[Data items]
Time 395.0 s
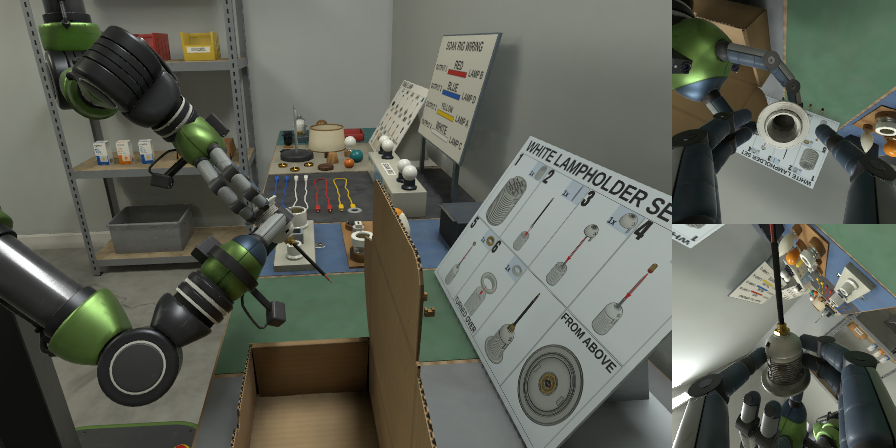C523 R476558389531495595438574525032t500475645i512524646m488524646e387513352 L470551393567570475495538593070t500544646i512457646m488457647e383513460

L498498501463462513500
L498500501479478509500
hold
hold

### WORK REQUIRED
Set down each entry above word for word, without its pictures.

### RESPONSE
Time 395.0 s
C523 R476558389531495595438574525032t500475645i512524646m488524646e387513352 L470551393567570475495538593070t500544646i512457646m488457647e383513460

L498498501463462513500
L498500501479478509500
hold
hold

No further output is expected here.